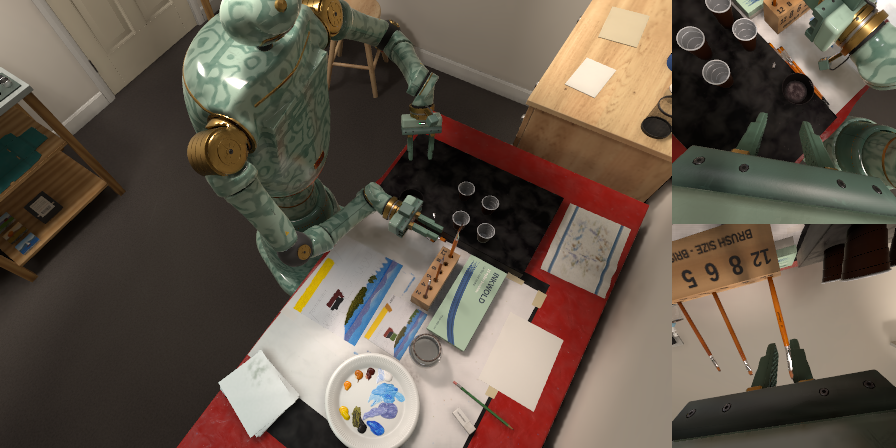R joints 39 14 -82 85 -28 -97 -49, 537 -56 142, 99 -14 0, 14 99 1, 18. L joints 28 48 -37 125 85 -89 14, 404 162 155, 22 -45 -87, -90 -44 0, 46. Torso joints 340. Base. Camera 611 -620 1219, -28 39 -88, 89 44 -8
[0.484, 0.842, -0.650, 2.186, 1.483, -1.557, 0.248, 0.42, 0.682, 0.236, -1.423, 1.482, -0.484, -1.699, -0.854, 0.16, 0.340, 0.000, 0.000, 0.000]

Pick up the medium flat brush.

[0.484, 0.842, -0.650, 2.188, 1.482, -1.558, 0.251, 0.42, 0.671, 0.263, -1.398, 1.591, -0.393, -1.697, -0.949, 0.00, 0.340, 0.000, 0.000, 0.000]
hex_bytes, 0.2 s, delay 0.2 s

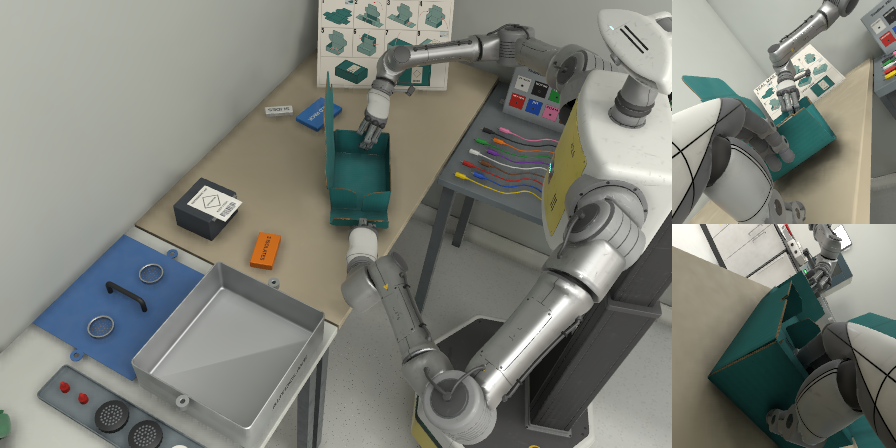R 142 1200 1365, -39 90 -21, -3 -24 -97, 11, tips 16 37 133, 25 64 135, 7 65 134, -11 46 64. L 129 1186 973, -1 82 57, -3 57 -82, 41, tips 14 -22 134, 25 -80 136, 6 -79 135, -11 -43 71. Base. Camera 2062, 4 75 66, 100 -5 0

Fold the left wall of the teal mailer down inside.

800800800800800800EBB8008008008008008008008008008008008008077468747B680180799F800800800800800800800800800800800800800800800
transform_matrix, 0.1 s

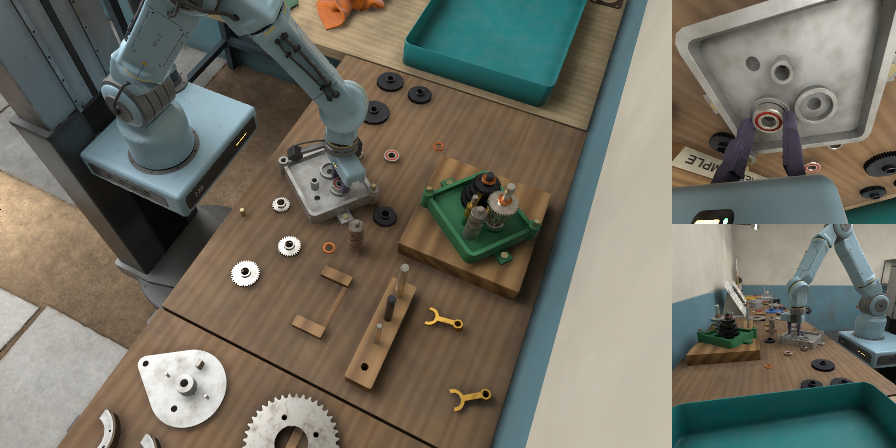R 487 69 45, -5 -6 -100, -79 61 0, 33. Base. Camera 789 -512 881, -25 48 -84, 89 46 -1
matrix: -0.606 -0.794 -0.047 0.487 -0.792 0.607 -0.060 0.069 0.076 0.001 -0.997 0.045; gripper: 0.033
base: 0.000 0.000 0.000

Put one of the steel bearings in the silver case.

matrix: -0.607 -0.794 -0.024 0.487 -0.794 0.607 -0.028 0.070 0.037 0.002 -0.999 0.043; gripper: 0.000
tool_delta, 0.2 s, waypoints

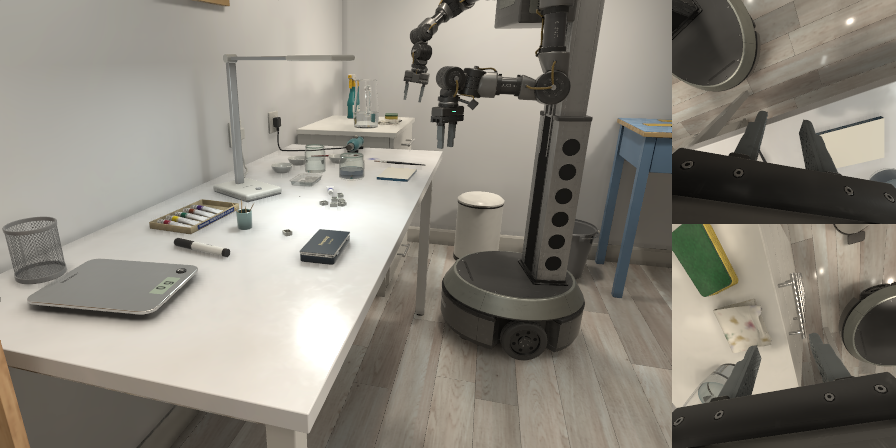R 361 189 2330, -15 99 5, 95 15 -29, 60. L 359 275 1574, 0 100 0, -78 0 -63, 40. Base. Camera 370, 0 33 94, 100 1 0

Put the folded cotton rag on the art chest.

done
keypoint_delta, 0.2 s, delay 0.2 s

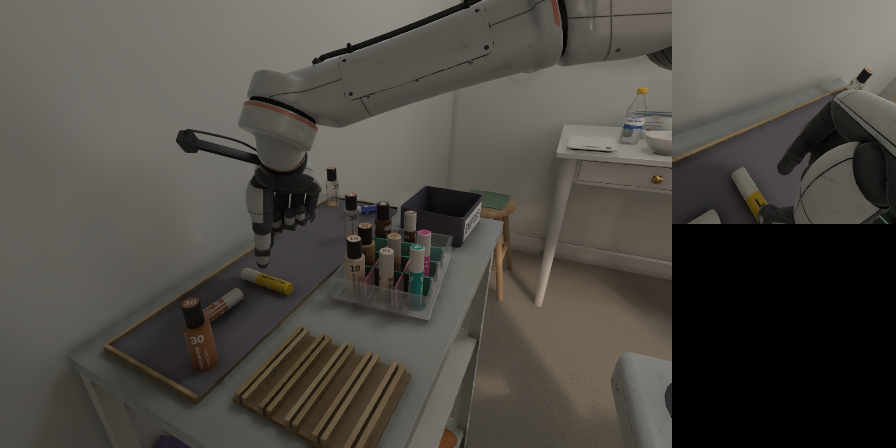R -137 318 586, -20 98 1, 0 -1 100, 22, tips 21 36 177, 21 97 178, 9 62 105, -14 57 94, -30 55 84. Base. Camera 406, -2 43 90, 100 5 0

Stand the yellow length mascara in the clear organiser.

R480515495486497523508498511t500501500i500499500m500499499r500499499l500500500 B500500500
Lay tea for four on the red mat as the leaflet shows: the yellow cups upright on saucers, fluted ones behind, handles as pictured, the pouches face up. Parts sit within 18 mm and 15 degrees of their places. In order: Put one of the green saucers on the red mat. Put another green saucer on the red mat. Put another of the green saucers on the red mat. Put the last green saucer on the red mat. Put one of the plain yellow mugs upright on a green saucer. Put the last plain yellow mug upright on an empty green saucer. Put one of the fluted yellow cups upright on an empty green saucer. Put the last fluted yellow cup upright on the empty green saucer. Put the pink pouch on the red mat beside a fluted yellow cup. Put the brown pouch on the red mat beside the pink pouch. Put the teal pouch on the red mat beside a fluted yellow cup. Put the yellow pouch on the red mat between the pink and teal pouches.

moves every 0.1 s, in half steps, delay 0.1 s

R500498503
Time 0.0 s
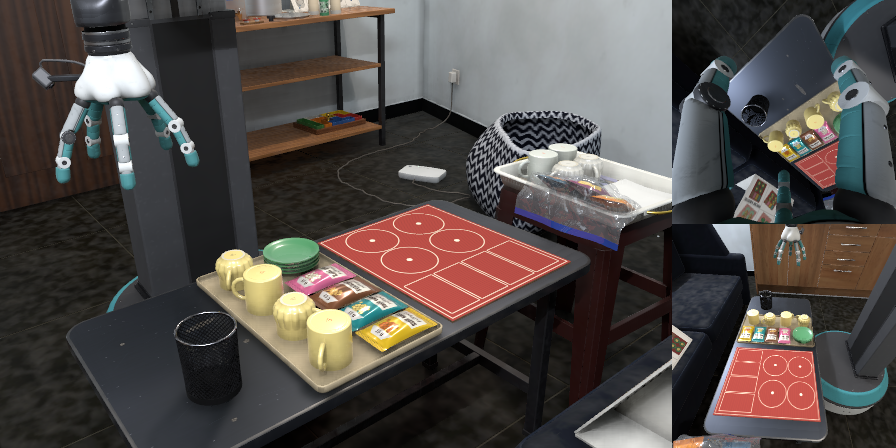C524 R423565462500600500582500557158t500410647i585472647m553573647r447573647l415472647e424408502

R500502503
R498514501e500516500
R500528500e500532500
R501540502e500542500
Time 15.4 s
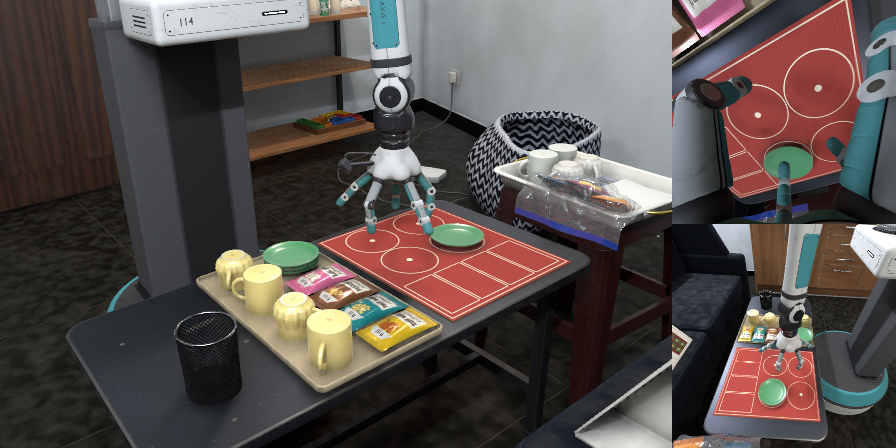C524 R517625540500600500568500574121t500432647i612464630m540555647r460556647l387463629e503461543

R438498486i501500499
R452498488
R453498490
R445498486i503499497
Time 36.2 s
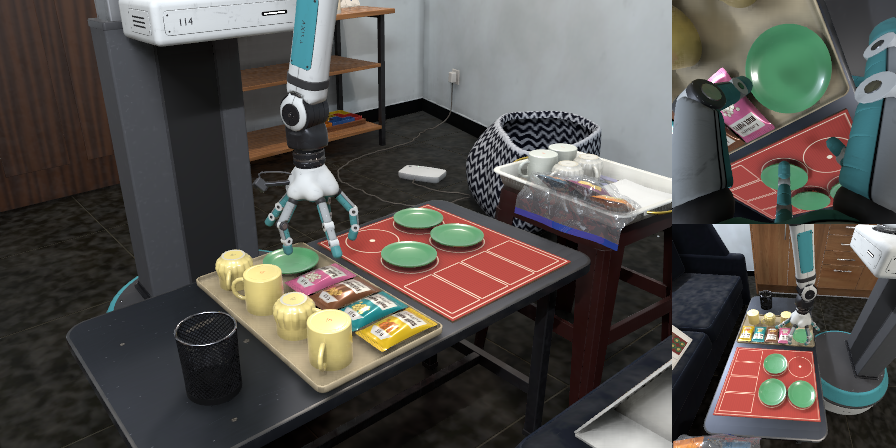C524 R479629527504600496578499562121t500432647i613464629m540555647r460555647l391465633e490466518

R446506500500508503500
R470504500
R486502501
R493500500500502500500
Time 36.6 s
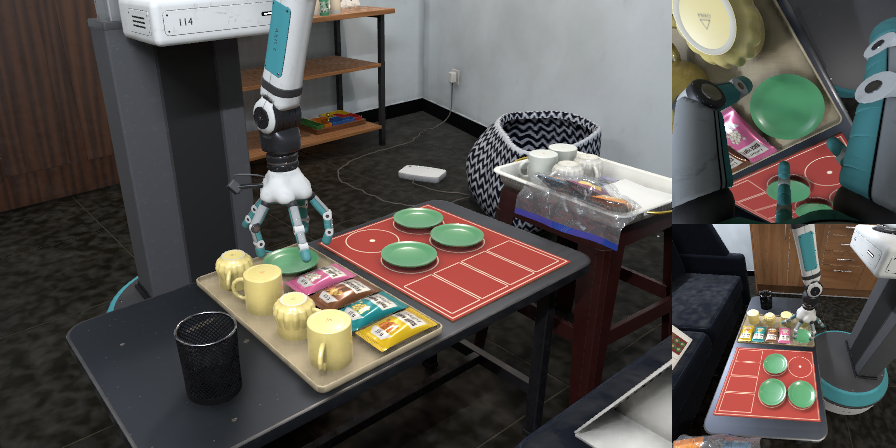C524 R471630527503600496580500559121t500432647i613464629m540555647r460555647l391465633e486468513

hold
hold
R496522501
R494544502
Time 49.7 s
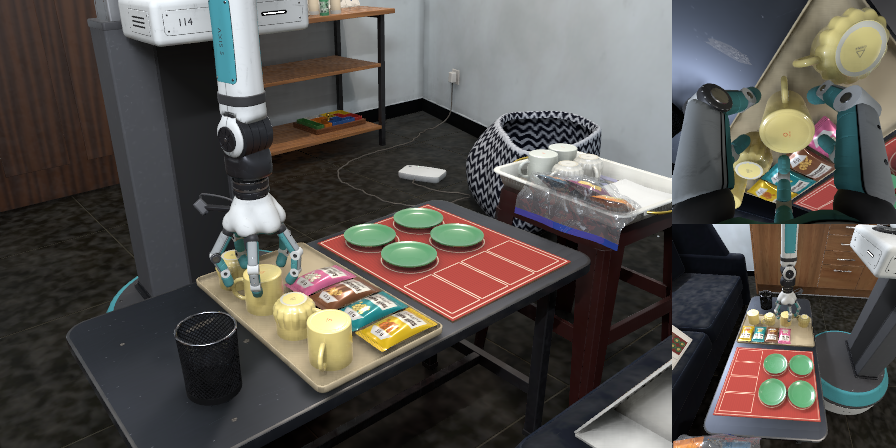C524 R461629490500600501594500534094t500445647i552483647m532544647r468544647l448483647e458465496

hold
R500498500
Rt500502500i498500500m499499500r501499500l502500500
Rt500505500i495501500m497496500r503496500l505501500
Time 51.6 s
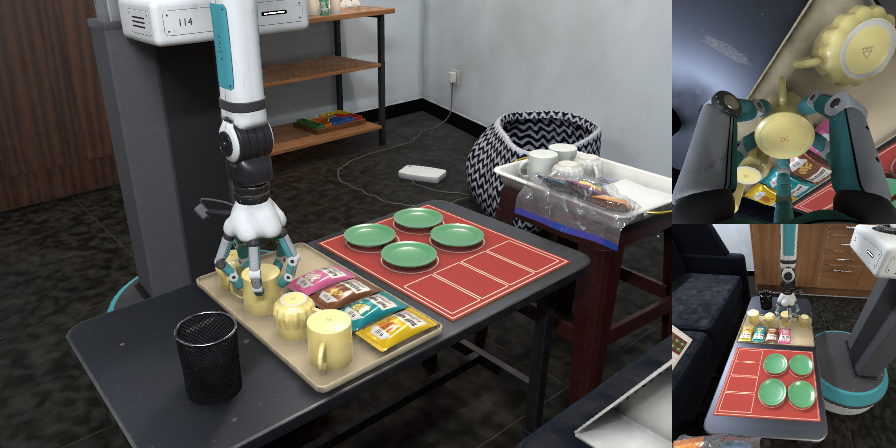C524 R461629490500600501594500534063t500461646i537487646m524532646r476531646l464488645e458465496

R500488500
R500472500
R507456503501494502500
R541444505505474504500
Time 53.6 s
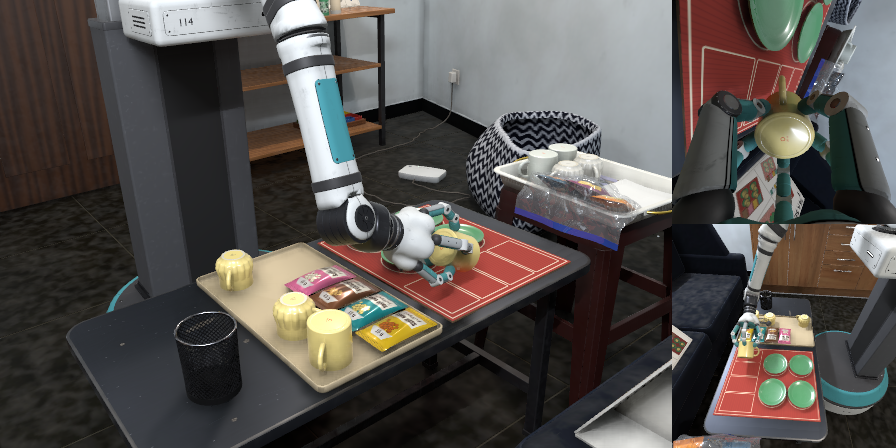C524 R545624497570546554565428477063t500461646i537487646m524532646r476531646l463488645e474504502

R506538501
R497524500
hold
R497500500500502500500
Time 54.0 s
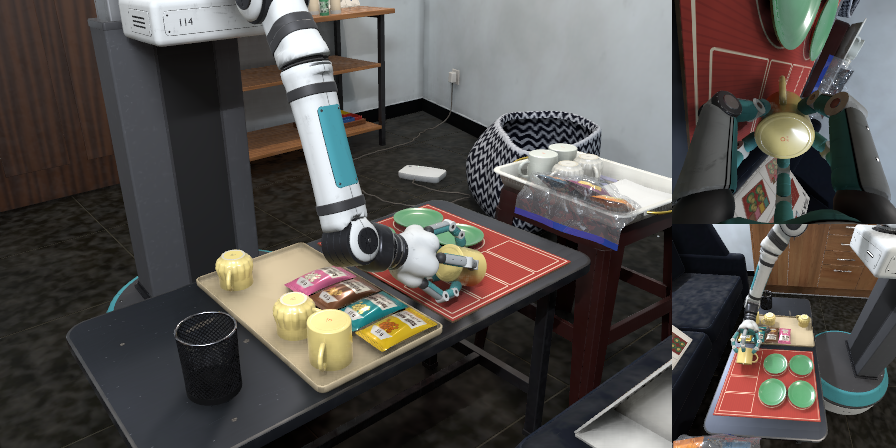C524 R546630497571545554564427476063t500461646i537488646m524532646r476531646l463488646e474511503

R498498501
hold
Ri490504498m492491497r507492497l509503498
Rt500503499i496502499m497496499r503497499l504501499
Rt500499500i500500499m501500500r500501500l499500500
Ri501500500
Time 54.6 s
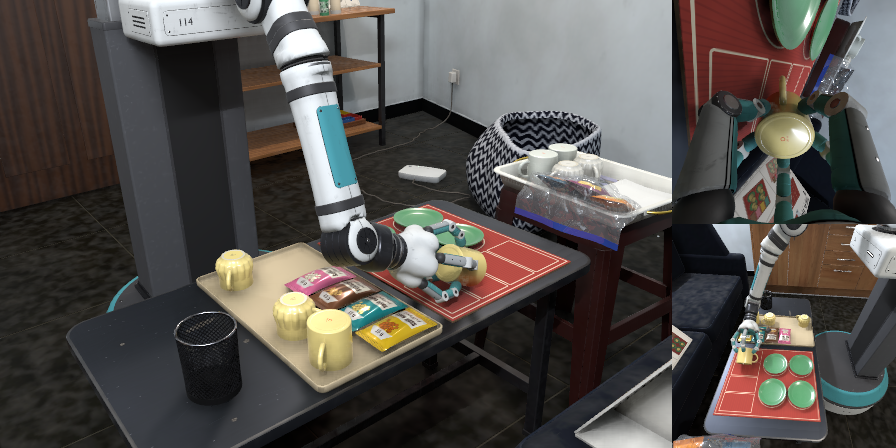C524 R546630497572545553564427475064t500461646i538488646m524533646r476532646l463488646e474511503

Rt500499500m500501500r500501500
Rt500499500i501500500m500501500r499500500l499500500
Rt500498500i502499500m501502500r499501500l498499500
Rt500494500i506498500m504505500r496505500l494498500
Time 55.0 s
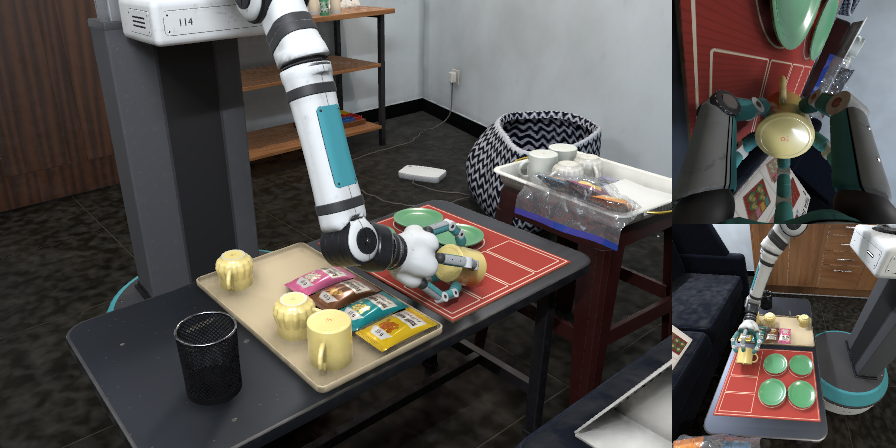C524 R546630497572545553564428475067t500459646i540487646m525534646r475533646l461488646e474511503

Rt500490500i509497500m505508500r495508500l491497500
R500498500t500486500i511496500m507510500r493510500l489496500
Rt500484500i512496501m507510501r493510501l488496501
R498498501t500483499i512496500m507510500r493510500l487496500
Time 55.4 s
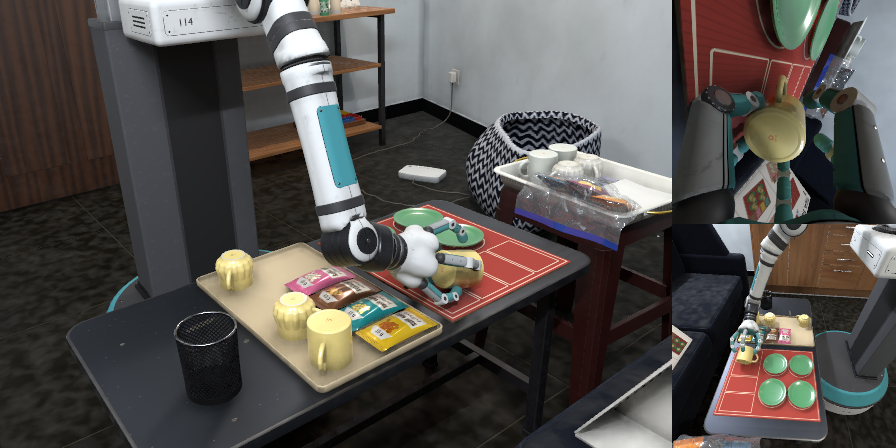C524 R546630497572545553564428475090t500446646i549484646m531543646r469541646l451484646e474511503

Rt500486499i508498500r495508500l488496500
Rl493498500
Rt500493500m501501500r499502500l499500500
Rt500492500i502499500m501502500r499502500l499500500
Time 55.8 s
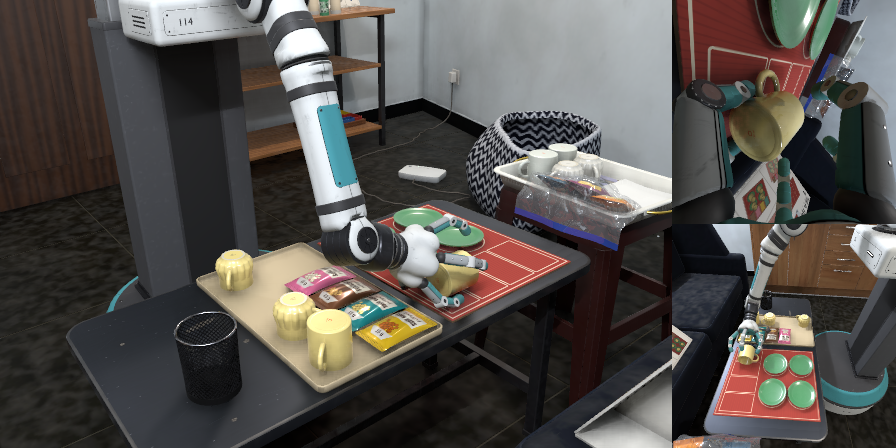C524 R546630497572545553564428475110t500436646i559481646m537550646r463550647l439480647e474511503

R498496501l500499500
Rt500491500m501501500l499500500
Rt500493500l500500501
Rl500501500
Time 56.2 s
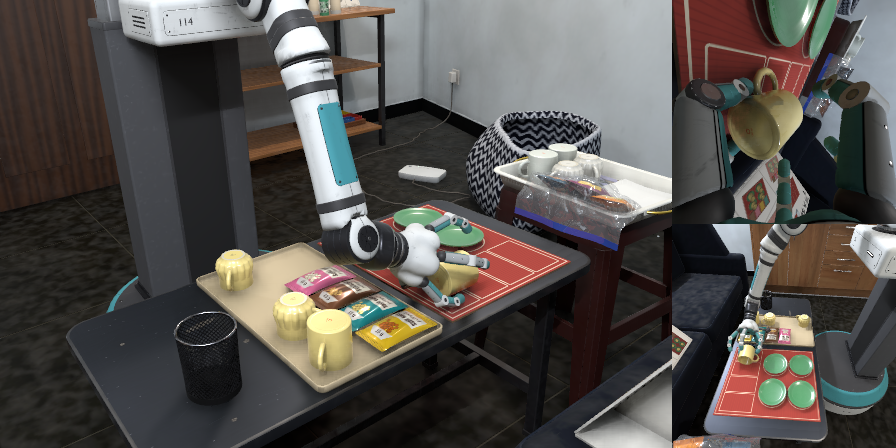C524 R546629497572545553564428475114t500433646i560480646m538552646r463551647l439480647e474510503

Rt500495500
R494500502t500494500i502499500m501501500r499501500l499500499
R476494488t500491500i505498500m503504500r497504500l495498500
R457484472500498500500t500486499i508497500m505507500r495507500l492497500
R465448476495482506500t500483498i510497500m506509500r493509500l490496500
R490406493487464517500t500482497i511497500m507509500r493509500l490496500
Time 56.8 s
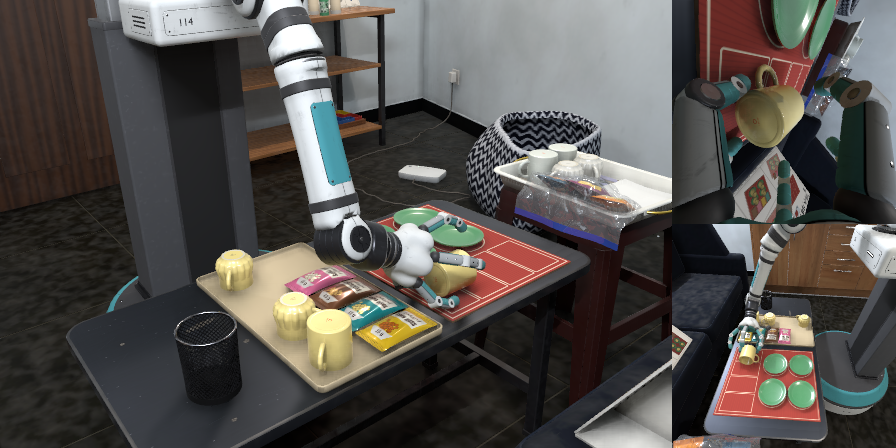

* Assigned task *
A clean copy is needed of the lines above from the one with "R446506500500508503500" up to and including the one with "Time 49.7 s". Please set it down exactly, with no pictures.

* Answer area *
R446506500500508503500
R470504500
R486502501
R493500500500502500500
Time 36.6 s
C524 R471630527503600496580500559121t500432647i613464629m540555647r460555647l391465633e486468513

hold
hold
R496522501
R494544502
Time 49.7 s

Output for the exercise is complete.